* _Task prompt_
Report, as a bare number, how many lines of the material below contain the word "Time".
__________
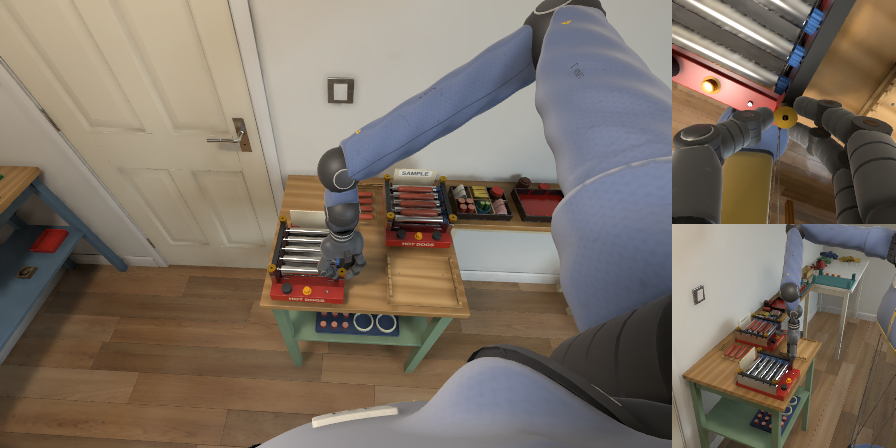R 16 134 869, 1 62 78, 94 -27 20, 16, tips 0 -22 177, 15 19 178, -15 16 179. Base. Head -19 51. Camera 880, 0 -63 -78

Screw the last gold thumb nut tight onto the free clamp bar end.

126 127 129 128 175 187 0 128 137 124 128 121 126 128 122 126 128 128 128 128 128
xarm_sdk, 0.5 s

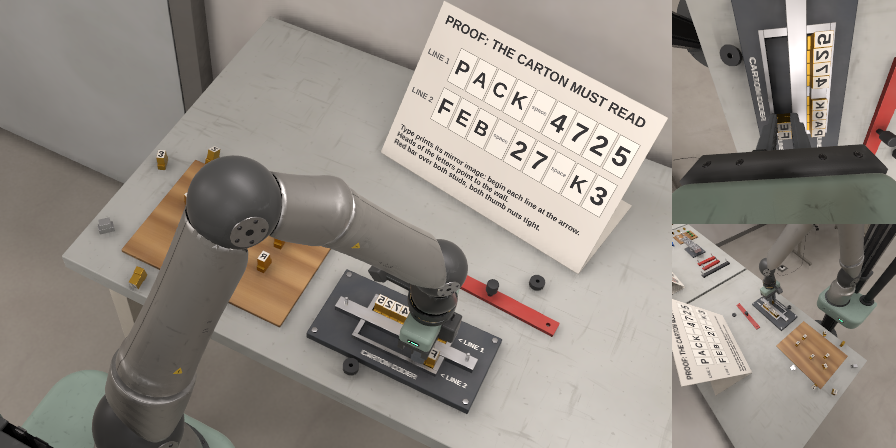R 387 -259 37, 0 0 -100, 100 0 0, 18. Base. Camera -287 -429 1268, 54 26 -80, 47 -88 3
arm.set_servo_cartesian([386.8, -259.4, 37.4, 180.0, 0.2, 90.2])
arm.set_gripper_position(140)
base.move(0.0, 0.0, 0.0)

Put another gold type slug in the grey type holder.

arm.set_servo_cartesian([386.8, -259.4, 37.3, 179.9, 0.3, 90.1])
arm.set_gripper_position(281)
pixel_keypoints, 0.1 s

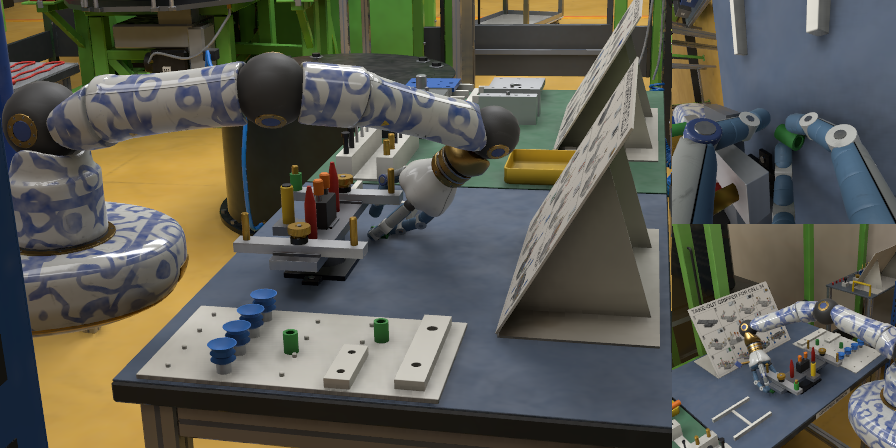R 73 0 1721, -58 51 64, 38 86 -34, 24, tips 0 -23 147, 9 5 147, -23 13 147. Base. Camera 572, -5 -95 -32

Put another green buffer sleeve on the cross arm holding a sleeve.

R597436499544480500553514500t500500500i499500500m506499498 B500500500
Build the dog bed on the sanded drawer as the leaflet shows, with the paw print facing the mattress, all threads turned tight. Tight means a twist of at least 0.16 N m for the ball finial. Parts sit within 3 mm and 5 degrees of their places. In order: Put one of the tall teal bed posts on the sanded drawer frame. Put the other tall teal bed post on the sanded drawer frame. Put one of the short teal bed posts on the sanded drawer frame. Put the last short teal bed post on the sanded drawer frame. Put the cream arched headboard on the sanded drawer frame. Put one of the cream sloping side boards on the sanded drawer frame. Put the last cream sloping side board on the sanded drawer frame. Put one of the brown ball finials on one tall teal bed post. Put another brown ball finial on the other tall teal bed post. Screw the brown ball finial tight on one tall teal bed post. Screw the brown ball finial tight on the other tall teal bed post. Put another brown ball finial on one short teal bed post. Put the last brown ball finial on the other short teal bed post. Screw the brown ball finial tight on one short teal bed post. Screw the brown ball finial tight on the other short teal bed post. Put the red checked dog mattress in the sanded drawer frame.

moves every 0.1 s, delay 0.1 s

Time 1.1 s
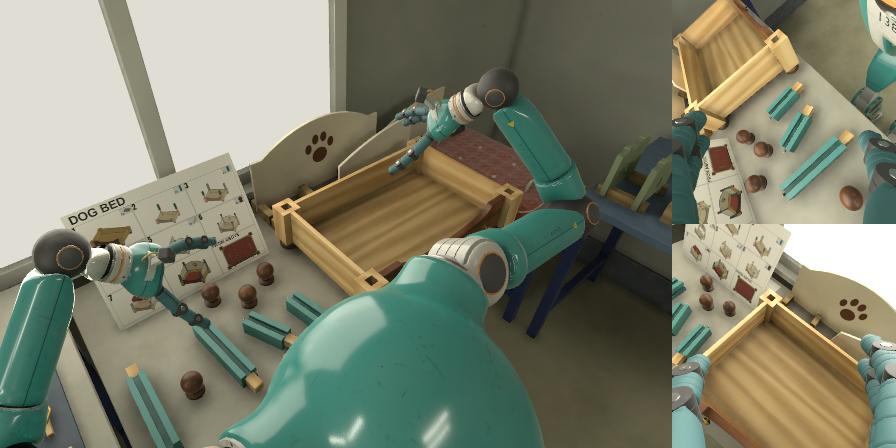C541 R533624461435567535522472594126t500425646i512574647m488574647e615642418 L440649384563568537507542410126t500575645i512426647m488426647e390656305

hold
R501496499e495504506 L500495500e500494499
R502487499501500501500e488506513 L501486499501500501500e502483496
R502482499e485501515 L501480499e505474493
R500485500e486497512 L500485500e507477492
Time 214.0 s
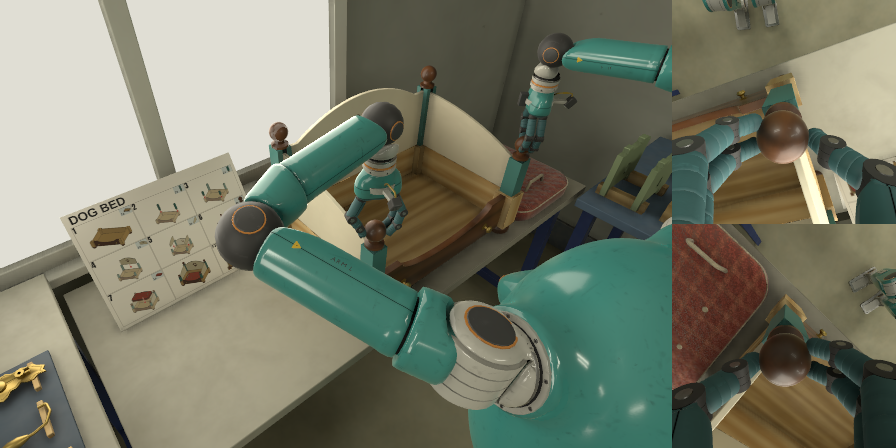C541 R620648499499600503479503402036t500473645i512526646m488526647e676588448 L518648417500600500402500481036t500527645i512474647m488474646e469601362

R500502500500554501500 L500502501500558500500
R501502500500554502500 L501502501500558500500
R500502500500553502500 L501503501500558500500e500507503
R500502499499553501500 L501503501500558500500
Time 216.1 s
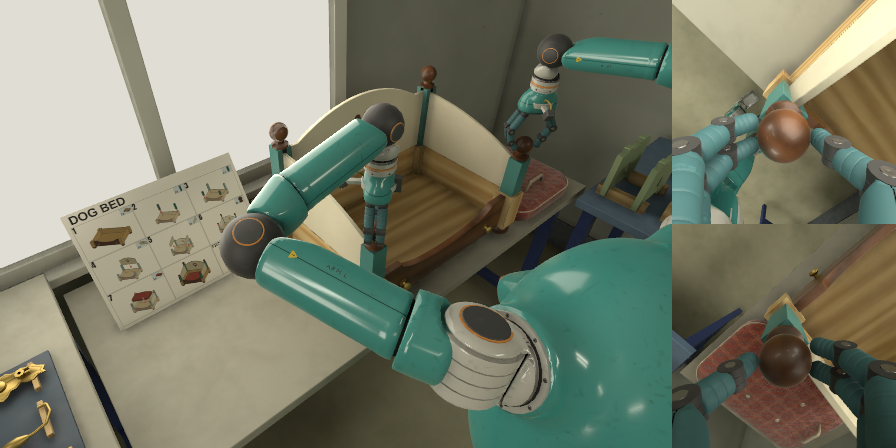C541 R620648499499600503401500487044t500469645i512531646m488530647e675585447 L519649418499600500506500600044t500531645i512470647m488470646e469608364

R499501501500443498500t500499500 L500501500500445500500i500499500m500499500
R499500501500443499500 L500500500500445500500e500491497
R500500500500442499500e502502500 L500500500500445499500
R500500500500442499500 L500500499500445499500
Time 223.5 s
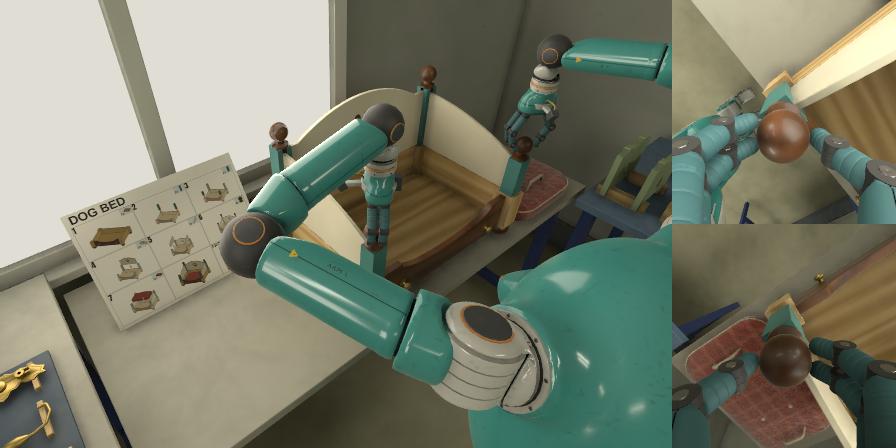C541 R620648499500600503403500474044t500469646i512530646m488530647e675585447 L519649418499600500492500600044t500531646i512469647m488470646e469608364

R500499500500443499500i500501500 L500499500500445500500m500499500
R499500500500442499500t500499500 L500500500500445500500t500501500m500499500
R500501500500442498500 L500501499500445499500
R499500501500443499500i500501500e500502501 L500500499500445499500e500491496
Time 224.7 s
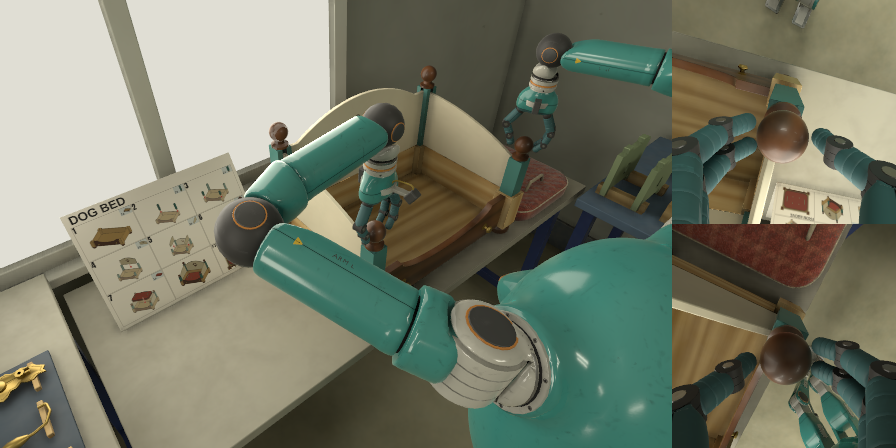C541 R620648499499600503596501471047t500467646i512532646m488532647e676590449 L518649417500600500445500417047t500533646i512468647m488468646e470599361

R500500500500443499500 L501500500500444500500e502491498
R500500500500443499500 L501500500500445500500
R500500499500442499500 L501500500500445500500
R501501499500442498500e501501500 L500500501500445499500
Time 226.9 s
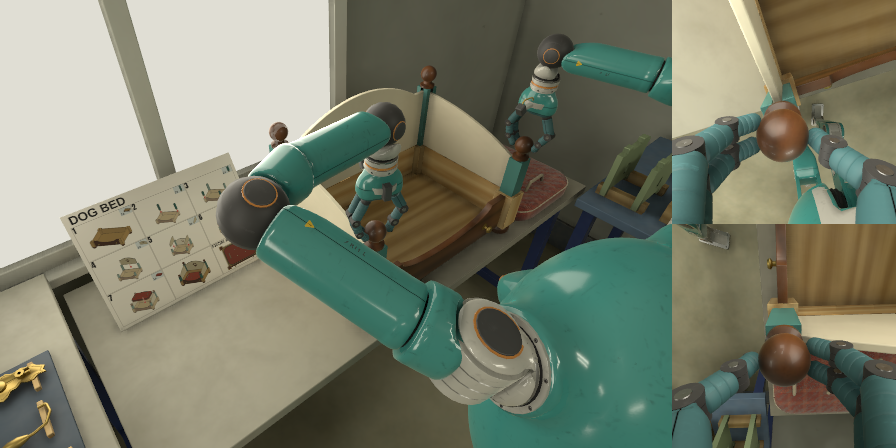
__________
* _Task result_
6